El Dr. Osvaldo Mottesi afirma: «El uso de lenguaje abstracto condena la predicación al fracaso. Esto no es un problema meramente comunicativo, sino también teológico. No es solo que nuestros oyentes no entiendan o que les cueste demasiado seguir los argumentos puramente abstractos y por consiguiente se aburran y se desconecten de la predicación, sino que nuestro Dios se revela a la humanidad a través no de abstracciones sino de personas y situaciones concretas de la vida diaria».8
¿De qué hablamos? De la necesidad de avivar nuestra predicación, haciéndola amena, llena de esos elementos retóricos que cautivan la atención, el más importante siendo ilustraciones apropiadas.
Ejemplo de una buena ilustración
Comencemos con la misma palabra «gracia» del sermón ya mencionado. Si usted predicara sobre ese tema, ¿cómo lo haría? Quizás se le ocurra correr al diccionario, dar la definición clásica de la palabra gracia y seguir adelante con el sermón. ¡Espere! No tan rápido. Las definiciones de diccionario tienen su lugar, pero también pueden ser muy secas y demasiado técnicas para gente no estudiosa. Además, una explicación de diccionario no es una ilustración —es solo y simplemente una definición. Hablamos de la técnica de crear un eslabón comunicativo con los que nos escuchan, ¡no ponerles a dormir! Mejor sería dejar al diccionario en el anaquel un rato y buscar una solución más atractiva.
Ya que pusimos el diccionario a un lado, ¿a dónde debemos ir? Pregúntese, ¿qué es lo que —sobre todas las cosas— nos interesa más? ¡La gente! Sí, a la gente, al homo sapiens, a nosotros que somos de la propia especie humana. Walt Disney, para lograr que los niños se queden pegados al televisor, usa animales, ¡pero les da personalidad humana! Es más, para hacerlos atractivos, los coloca en situaciones muy humanas. Hace uso de toda la gama de emociones, temor, amor, sospecha, desánimo, lágrimas y alegrías propias del ser humano —todo para captar nuestra atención. El secreto de su éxito es esa humanización de sus personajes. Lo que digo es que a todos nos gusta oír de gente, de cosas que nos suceden, de experiencias que tenemos, de tristezas o goces que sentimos.
Otro ejemplo. ¿Por qué es que las mujeres se quedan tan pegadas a las telenovelas? Lo que ven son crisis, pleitos, celos, envidias, rollos —todos puros inventos que se toman de situaciones humanas típicas. ¿A quién les interesa? ¡A todas! La verdad es que a todos nos interesan las situaciones humanas —aunque sean inventadas como las de la televisión—, esas que perduran en la imaginación. El hombre secular sabe usar los medios para atraer la atención. ¿Por qué nosotros no? Estos principios están igualmente a nuestro alcance.

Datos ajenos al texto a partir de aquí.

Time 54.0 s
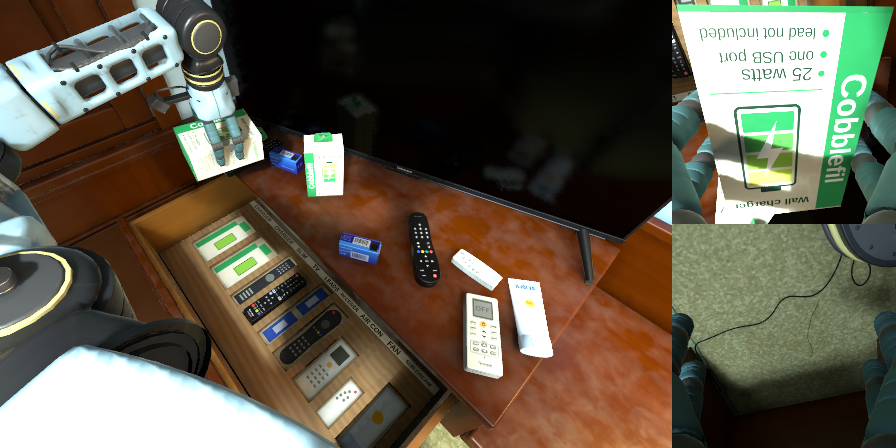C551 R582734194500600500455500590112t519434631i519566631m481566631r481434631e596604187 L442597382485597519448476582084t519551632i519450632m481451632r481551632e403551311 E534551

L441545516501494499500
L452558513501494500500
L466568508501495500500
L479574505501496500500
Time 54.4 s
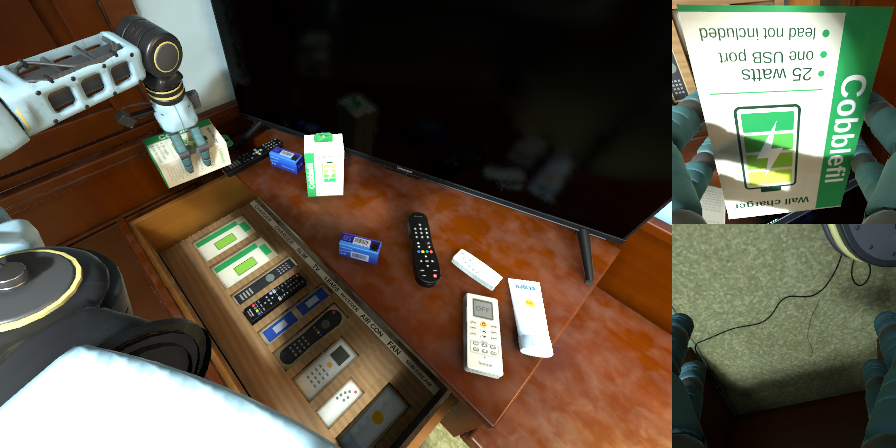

Ahora bien, si usted como expositor de la Biblia puede tomar un concepto abstracto —por ejemplo, este de la gracia de Dios— y envolverlo en humanidad, ¿no aseguraría la atención de todos que escuchan el sermón?
Recordemos a Natán cuando fue ante el rey David para condenarlo. El concepto abstracto sobre el cual el profeta tuvo que «predicarle» al rey tenía que ver con su pecado de infidelidad. ¿De qué manera habría de captar la atención del rey?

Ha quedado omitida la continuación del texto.